ICICI Securities maintains its 'Buy' rating on this industrial machinery company with a target price of Rs 35,200, implying an upside potential of 11.5%. Analysts Aniruddha Joshi, Karan Bhuwania, and Nilesh Patil have a positive outlook, given the growth of 3M’s end-user industries such as automotive, infrastructure, and manufacturing. These factors bode well for 3M India.

The analysts highlight the company's pricing power, successfully transferring added costs and boosting EBITDA margins to 15.3% in FY23 from 11.7% in FY22. They foresee growth through new products and strategic partnerships, coupled with expenditure reduction in ad spend and working capital, driving improved FY23 margins.

Additionally, the analysts are of the opinion that the company boasts robust brand value and stands to gain from its well-established distribution network. They also factor in 3M India's global relationships with major manufacturers. They believe that 3M India should benefit significantly from its access to the technological resources of its parent company.

3. Mahindra & Mahindra:

Sharekhan maintains its buy call on this automobile manufacturer and raises its target price to Rs 1,736. This indicates an upside of 9.9%. Analysts from Sharekhan say, “Mahindra & Mahindra strategically aims to strengthen positioning in the overseas market with the introduction of global products.” 

The analysts remain optimistic as the company introduced multiple concept vehicles to cater to domestic as well as international markets in the tractor, E-SUV, and pick-up vehicle segment. Mahindra launched the OJA platform in the lightweight tractor segment and Thar.e in the electric SUV segment. Even though historically the company’s operating performance was largely dependent on the tractor segment, the analysts now believe that the auto segment will drive its operating performance in the coming years due to increasing volumes going ahead. 

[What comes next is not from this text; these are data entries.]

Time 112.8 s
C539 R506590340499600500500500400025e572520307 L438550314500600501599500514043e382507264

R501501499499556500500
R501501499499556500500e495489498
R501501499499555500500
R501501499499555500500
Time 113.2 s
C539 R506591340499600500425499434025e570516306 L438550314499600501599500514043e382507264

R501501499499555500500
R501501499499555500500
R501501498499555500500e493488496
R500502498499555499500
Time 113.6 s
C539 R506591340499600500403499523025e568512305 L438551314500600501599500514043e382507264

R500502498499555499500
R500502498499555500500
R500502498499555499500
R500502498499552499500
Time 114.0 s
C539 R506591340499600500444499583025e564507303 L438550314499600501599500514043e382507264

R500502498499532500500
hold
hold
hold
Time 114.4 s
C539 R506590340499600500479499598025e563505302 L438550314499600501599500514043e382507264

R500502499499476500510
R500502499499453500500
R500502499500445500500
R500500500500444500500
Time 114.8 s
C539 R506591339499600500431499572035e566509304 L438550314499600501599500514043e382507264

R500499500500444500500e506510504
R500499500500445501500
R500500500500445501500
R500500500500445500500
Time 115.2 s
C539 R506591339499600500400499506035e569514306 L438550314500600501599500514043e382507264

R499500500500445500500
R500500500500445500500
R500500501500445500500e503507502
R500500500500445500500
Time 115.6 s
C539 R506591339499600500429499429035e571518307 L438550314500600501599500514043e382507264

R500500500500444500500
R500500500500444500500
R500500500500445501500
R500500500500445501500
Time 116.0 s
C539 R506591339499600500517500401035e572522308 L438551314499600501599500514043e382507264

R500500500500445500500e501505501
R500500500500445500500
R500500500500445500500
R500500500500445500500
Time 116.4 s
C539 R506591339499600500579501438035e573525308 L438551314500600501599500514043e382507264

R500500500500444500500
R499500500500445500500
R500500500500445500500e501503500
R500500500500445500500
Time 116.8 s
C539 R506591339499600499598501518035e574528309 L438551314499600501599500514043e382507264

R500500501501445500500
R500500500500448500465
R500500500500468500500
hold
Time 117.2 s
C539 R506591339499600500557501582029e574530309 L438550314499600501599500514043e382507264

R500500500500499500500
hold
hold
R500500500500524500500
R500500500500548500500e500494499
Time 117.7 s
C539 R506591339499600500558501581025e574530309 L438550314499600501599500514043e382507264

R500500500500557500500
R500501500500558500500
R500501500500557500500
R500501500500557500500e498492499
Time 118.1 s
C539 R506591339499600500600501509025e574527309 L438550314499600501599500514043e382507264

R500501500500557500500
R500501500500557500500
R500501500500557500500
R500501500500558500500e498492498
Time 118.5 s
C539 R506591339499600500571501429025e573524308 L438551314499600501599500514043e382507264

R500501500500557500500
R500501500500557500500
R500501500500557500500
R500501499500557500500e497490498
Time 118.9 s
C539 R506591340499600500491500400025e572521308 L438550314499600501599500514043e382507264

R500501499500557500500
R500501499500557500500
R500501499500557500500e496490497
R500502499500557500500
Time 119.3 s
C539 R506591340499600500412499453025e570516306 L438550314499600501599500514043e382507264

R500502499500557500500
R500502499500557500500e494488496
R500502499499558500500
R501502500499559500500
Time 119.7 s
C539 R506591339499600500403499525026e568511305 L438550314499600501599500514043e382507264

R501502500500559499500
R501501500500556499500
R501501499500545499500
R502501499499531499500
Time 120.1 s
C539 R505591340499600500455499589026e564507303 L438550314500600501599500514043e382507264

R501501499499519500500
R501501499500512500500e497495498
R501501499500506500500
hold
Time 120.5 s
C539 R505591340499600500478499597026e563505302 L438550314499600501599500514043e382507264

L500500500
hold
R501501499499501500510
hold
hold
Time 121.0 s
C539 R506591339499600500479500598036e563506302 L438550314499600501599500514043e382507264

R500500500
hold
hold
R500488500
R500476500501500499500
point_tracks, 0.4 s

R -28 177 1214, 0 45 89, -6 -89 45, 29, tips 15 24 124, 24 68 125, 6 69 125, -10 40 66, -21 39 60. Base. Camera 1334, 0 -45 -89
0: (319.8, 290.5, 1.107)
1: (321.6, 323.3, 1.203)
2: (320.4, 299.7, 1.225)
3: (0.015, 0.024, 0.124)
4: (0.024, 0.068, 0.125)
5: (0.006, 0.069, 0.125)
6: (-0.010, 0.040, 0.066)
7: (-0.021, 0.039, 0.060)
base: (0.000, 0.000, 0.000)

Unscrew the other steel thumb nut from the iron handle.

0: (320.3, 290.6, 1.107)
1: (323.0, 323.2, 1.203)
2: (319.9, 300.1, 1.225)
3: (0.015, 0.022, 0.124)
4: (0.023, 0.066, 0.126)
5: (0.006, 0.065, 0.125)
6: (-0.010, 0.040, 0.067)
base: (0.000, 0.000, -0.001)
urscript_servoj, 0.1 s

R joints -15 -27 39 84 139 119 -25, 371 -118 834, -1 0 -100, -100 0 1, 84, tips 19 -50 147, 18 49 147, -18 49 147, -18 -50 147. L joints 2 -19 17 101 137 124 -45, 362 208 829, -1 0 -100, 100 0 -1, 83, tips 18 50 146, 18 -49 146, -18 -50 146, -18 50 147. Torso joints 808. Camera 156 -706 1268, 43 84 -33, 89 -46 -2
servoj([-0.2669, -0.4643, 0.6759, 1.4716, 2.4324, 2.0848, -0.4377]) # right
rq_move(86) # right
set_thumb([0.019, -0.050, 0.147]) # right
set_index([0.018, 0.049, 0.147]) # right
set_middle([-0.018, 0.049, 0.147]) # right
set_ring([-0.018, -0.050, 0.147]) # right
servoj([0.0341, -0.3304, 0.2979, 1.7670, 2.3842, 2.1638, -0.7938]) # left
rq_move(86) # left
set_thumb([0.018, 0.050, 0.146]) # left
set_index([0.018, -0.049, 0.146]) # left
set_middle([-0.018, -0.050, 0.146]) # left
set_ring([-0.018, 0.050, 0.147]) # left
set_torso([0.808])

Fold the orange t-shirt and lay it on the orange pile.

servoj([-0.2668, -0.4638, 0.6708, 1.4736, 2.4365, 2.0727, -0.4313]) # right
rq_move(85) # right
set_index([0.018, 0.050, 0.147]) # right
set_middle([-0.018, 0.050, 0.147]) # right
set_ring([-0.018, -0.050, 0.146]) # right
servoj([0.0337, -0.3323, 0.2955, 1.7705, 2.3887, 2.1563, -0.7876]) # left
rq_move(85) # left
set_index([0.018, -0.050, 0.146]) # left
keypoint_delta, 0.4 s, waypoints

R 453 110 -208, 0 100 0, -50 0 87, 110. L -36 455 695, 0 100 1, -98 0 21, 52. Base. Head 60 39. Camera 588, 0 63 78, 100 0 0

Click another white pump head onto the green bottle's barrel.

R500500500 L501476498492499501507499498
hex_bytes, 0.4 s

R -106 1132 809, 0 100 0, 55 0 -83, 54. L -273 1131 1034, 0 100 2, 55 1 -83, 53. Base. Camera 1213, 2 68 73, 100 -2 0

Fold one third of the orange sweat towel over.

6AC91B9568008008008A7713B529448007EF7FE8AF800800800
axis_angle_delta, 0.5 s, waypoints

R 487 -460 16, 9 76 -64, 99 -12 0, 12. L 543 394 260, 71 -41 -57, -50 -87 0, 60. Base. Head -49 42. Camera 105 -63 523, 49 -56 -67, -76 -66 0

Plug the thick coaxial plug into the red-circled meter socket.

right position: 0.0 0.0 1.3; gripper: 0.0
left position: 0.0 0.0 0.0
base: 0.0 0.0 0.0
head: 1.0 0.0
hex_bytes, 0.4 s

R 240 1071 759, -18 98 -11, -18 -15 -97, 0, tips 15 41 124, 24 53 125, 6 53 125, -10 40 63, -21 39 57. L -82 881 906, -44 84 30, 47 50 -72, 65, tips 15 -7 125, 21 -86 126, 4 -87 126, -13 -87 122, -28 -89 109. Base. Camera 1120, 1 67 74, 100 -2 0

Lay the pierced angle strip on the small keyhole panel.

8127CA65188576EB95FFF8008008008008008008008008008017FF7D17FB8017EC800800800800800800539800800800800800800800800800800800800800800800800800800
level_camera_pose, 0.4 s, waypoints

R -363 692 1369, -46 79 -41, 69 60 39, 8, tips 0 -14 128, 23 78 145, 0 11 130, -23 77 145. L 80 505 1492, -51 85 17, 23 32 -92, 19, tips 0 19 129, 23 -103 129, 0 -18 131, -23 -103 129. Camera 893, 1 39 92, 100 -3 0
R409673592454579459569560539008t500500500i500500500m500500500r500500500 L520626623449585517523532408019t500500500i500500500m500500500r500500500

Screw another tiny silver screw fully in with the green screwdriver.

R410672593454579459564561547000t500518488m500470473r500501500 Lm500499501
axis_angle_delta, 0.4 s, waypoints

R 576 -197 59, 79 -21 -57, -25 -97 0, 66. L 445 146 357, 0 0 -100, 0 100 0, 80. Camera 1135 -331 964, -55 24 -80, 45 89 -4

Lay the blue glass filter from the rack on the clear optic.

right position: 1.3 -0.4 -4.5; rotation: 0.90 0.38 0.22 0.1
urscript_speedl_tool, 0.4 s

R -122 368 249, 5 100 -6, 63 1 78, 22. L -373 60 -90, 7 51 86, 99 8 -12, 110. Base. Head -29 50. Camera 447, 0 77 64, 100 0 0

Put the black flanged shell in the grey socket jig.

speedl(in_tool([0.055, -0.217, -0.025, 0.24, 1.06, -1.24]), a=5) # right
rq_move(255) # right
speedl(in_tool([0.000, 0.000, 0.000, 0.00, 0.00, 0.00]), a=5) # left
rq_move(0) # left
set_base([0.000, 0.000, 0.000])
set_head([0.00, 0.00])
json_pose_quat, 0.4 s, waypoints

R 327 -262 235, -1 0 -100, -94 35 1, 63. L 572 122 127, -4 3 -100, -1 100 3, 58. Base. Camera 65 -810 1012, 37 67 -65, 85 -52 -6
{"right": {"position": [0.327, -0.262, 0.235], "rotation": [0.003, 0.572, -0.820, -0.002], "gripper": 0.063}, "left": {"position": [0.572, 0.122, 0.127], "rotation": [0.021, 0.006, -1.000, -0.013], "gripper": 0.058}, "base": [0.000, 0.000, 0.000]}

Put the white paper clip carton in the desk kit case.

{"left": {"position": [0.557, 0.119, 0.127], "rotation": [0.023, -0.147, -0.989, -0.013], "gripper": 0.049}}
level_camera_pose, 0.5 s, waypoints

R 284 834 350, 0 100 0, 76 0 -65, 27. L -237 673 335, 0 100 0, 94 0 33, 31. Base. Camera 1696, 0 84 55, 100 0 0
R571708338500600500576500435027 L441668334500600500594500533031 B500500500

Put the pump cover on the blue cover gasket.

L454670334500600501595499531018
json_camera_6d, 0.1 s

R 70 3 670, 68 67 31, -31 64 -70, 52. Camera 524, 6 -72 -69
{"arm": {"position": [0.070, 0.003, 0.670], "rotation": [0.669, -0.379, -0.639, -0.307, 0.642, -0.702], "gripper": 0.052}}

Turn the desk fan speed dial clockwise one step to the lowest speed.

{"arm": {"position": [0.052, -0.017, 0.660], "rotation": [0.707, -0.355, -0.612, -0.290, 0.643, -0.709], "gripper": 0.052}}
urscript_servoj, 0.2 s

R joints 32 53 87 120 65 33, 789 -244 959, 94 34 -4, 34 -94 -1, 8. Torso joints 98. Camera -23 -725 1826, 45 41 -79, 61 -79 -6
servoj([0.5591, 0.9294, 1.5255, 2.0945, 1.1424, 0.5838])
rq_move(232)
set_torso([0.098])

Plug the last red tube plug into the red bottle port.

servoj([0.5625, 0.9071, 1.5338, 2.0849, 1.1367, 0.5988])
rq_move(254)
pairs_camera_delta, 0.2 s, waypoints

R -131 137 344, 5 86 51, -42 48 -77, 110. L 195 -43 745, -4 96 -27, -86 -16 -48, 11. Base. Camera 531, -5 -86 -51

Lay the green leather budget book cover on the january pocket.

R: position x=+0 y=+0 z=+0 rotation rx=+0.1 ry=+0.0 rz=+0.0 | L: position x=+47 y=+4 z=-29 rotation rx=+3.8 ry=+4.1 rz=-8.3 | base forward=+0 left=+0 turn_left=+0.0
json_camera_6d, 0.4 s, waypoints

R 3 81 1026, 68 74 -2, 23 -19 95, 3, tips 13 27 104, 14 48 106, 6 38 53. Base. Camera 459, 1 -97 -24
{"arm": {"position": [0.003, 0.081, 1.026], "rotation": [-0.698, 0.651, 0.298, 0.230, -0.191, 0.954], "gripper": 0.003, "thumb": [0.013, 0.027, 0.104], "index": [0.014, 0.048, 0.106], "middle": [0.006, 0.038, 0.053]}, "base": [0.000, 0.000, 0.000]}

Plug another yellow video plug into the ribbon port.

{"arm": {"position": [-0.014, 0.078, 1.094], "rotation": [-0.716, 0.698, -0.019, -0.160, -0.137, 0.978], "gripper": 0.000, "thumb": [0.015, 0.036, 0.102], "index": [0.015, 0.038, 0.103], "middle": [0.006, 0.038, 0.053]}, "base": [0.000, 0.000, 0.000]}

The analysts maintain the call on the back of a robust order book in the private vehicle segment, market leadership in the tractor segment, opportunity to grow in farm machinery and its road map for the electric vehicles space.

4. CIE Automotive India:

ICICI Direct assigns a ‘Buy’ rating to this auto parts manufacturer with a target price of Rs 625, indicating an upside of 21.4%. The company’s management plans to incur a growth capex of approx 5% of its sales. At the same time, it plans on improving operational efficiencies in its European operations. 

Given the new order wins in the electric vehicle (EV) domain accompanied by  the growing domestic market, cyclical upswing in commercial vehicle space, and steady demand for two-wheelers, the analyst Shashank Kanodia says, “CIE is well poised for double-digit revenue growth and a further improvement in margins.”

The analyst believes that India is being looked at as a credible alternate manufacturing hub amid the China +1 trend, and so will be a focus for auto ancillaries. He also remains positive about the company as it is actively de-risking its existing business product profile by entering into EV products, which provide growth longevity. He assigns the call on the back of improving margins, return ratios and consistent healthy cash flow generation.

5. Bajaj Auto:

Axis Securities maintains a 'Buy' rating on this 2/3 wheeler company with a target price of Rs 5,400, indicating an upside of 15.8%. Analysts Aditya Welekar and Shridhar Kallani are optimistic about the company's future due to its focus on electric vehicles (EV) and premium motorcycles, which align with changing industry trends.

Despite lower sales volumes in FY23, analysts at Axis Securities believe the company performed well. They attribute this success to higher average selling prices (ASPs) of their vehicles, driven by price hikes, increased domestic sales, and a larger share of the 125cc+ segment and three-wheeler sales.

The analysts also highlight the company's strong brand value, citing its exclusive dealership networks for KTM and the recent launch of Triumph motorcycles. They consider the company's investment plans for FY24 as a significant growth driver, with Rs 1,000 crore allocated for expansion, which includes Rs 500 crore specifically for the EV segment.

Note: These recommendations are from various analysts and are not recommendations by Trendlyne.